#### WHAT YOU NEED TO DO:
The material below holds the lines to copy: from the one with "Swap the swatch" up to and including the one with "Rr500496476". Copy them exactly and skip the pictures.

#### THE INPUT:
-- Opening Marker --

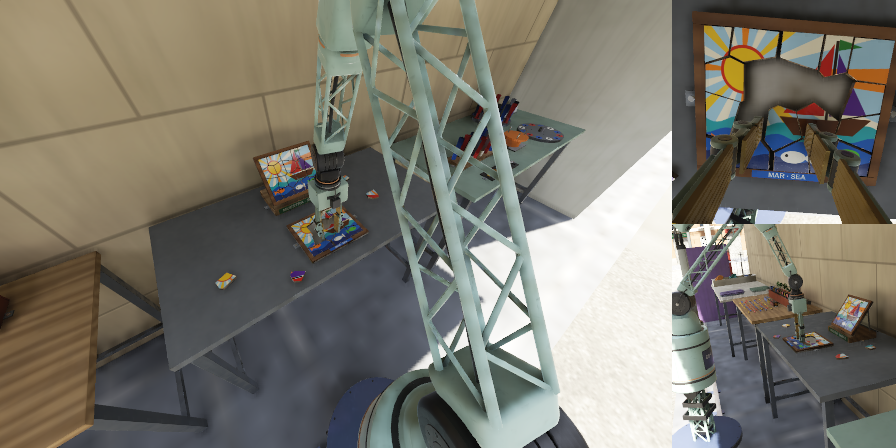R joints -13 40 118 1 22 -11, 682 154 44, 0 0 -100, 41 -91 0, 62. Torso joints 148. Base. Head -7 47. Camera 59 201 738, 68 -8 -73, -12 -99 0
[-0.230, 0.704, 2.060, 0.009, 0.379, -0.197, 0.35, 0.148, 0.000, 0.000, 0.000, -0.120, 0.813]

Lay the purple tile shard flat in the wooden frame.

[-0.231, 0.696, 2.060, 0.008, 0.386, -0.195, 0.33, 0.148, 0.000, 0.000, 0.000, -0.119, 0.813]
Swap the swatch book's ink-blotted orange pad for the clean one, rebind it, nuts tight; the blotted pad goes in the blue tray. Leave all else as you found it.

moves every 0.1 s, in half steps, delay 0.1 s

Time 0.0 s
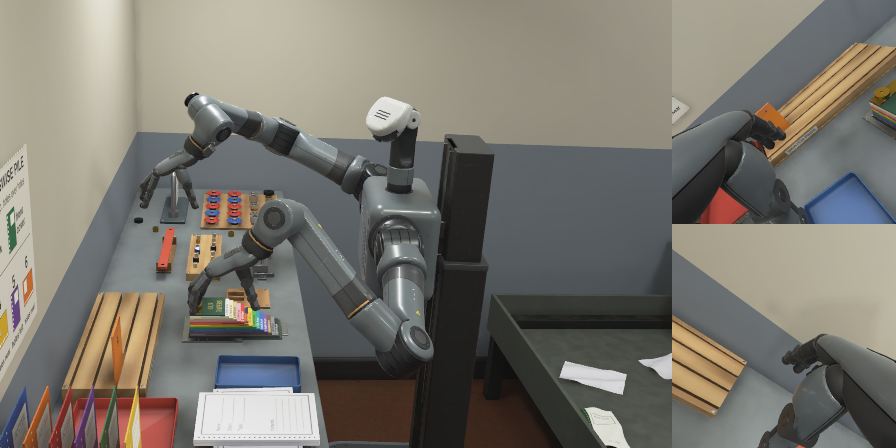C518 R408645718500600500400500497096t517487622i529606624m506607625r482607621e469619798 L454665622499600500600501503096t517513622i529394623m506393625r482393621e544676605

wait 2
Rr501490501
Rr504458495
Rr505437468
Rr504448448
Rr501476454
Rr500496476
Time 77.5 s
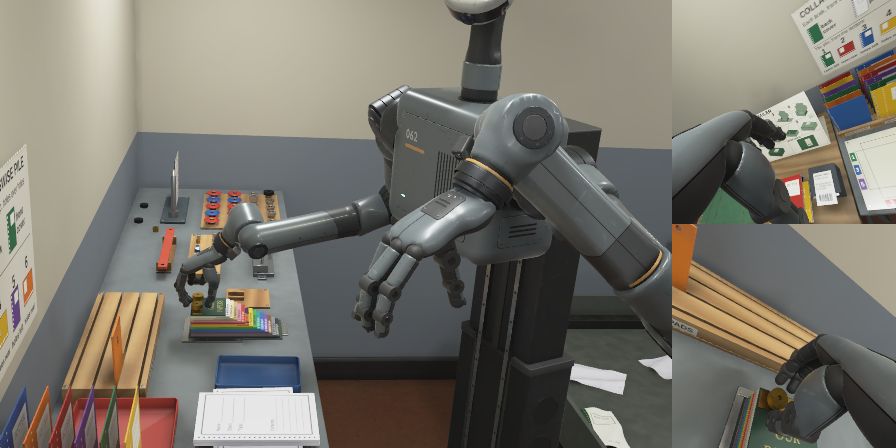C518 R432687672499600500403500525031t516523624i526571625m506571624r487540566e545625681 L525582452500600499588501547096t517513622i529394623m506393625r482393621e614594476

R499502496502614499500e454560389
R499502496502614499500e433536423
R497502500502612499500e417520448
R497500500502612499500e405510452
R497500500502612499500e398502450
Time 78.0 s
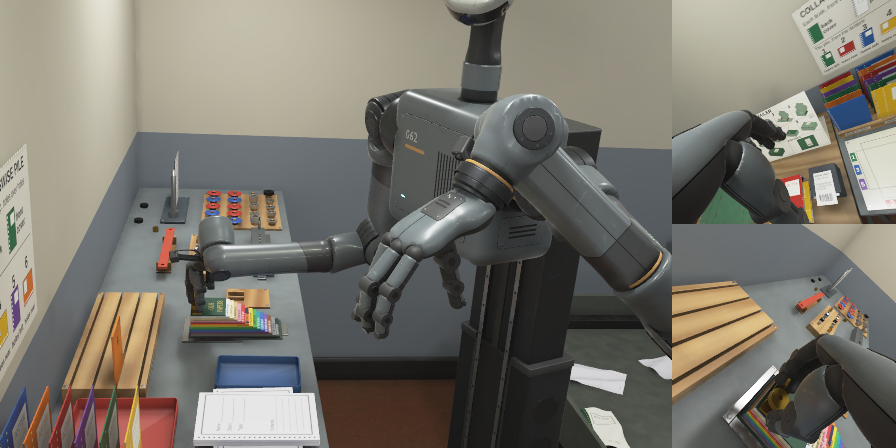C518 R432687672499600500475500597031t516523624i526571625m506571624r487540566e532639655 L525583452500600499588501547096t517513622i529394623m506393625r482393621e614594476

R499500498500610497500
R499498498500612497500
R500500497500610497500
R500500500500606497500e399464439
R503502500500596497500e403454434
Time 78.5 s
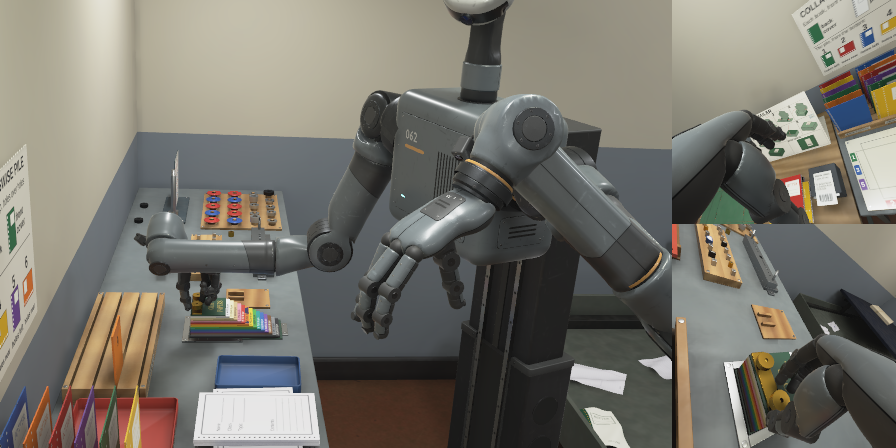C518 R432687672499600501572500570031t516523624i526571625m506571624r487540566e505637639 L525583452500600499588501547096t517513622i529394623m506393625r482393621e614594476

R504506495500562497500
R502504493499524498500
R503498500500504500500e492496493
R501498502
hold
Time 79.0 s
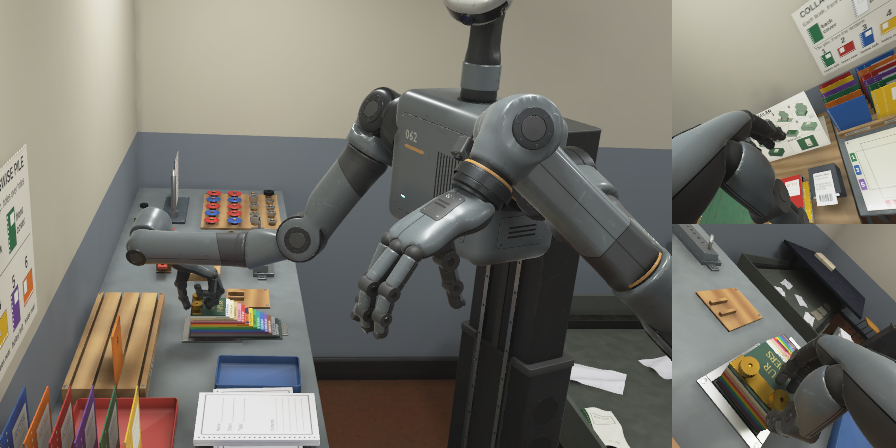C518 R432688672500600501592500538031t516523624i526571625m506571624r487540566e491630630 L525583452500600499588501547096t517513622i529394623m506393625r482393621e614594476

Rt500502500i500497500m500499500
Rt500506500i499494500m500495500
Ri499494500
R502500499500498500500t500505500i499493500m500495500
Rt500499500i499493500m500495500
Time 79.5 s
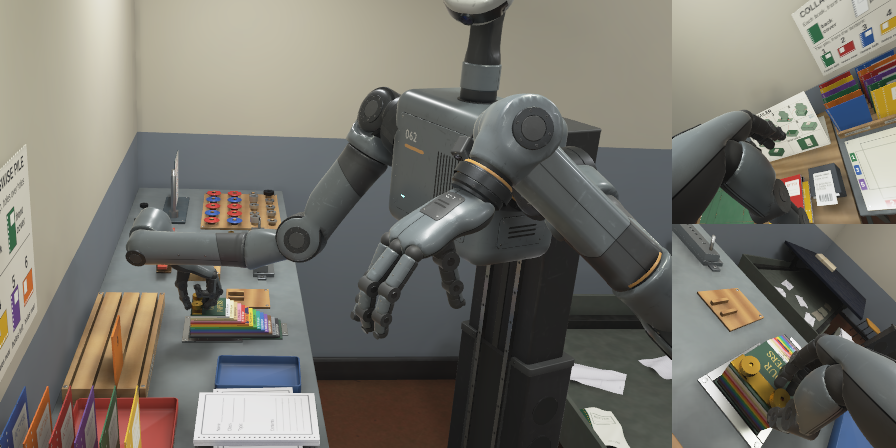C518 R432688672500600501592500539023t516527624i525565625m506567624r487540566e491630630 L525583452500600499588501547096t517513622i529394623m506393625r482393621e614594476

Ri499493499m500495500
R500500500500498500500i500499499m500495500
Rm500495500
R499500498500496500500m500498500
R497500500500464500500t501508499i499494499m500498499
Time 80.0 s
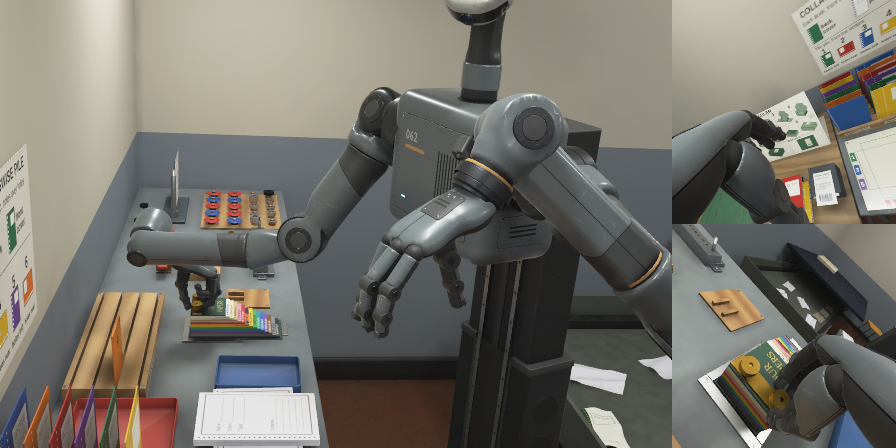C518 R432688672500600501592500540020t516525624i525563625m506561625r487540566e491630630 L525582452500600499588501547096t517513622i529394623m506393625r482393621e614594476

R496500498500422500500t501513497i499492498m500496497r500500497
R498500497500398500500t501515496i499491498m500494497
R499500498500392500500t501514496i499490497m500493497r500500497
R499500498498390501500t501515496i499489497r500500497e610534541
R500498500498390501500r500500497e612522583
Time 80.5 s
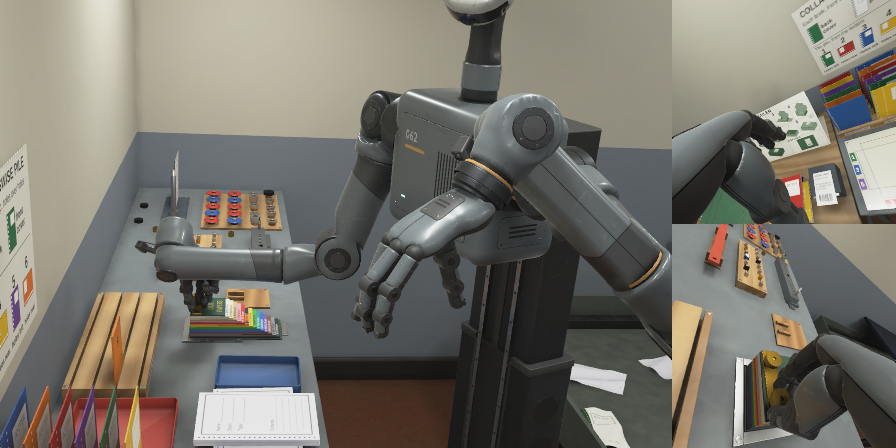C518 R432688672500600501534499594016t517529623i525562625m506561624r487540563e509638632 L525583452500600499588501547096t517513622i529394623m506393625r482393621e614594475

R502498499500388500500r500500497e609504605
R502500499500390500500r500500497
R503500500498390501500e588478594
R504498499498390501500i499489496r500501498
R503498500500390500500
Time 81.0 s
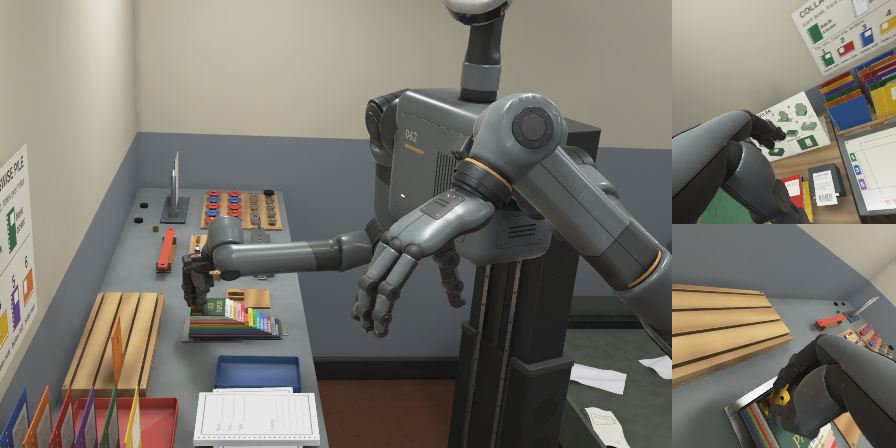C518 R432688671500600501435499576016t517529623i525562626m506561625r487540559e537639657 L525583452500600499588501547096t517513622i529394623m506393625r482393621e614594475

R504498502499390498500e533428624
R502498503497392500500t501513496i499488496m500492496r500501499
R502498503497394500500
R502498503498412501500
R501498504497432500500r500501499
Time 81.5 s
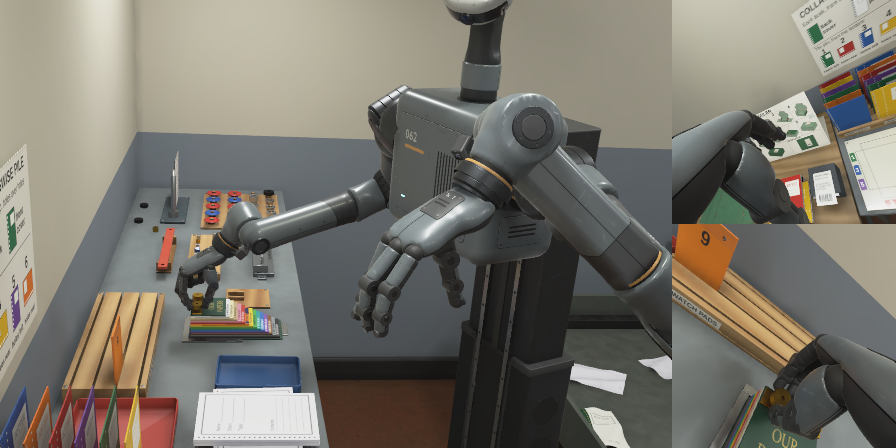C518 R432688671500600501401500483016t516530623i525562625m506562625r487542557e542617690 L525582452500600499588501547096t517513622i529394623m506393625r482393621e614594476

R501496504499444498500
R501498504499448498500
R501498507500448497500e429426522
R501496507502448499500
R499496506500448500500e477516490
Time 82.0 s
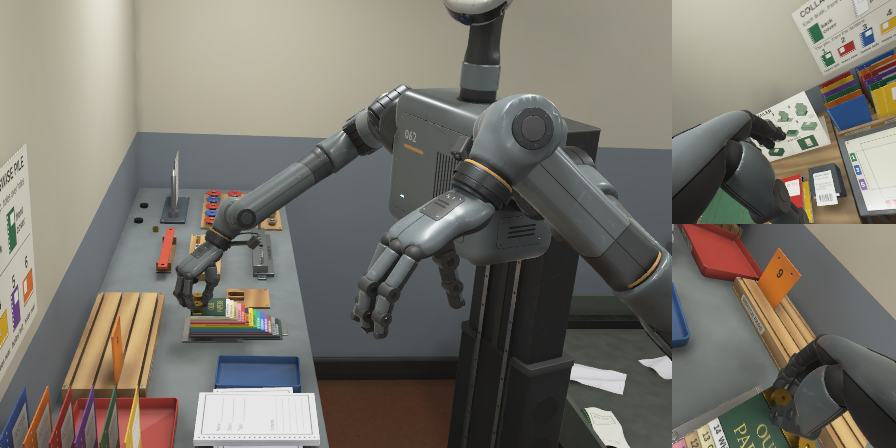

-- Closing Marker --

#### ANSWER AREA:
Swap the swatch book's ink-blotted orange pad for the clean one, rebind it, nuts tight; the blotted pad goes in the blue tray. Leave all else as you found it.

moves every 0.1 s, in half steps, delay 0.1 s

Time 0.0 s
C518 R408645718500600500400500497096t517487622i529606624m506607625r482607621e469619798 L454665622499600500600501503096t517513622i529394623m506393625r482393621e544676605

wait 2
Rr501490501
Rr504458495
Rr505437468
Rr504448448
Rr501476454
Rr500496476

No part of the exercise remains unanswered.